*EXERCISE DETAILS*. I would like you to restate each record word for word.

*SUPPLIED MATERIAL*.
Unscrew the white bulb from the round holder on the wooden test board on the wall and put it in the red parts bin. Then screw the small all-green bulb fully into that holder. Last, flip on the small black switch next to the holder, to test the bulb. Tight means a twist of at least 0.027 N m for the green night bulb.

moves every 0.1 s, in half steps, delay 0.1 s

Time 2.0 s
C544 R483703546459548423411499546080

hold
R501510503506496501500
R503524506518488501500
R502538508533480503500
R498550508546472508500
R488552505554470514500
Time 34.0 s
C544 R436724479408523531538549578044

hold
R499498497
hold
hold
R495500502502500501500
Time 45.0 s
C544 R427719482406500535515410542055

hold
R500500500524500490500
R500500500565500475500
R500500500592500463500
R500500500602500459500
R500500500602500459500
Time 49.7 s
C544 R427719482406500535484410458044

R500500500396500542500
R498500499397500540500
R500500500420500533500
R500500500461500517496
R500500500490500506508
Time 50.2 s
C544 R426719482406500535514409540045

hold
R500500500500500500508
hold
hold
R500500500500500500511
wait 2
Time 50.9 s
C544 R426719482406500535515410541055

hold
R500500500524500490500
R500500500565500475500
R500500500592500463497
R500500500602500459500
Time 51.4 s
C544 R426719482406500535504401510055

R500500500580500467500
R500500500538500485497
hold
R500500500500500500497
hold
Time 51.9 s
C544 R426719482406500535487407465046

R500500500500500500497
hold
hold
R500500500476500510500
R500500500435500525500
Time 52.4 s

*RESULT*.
Unscrew the white bulb from the round holder on the wooden test board on the wall and put it in the red parts bin. Then screw the small all-green bulb fully into that holder. Last, flip on the small black switch next to the holder, to test the bulb. Tight means a twist of at least 0.027 N m for the green night bulb.

moves every 0.1 s, in half steps, delay 0.1 s

Time 2.0 s
C544 R483703546459548423411499546080

hold
R501510503506496501500
R503524506518488501500
R502538508533480503500
R498550508546472508500
R488552505554470514500
Time 34.0 s
C544 R436724479408523531538549578044

hold
R499498497
hold
hold
R495500502502500501500
Time 45.0 s
C544 R427719482406500535515410542055

hold
R500500500524500490500
R500500500565500475500
R500500500592500463500
R500500500602500459500
R500500500602500459500
Time 49.7 s
C544 R427719482406500535484410458044

R500500500396500542500
R498500499397500540500
R500500500420500533500
R500500500461500517496
R500500500490500506508
Time 50.2 s
C544 R426719482406500535514409540045

hold
R500500500500500500508
hold
hold
R500500500500500500511
wait 2
Time 50.9 s
C544 R426719482406500535515410541055

hold
R500500500524500490500
R500500500565500475500
R500500500592500463497
R500500500602500459500
Time 51.4 s
C544 R426719482406500535504401510055

R500500500580500467500
R500500500538500485497
hold
R500500500500500500497
hold
Time 51.9 s
C544 R426719482406500535487407465046

R500500500500500500497
hold
hold
R500500500476500510500
R500500500435500525500
Time 52.4 s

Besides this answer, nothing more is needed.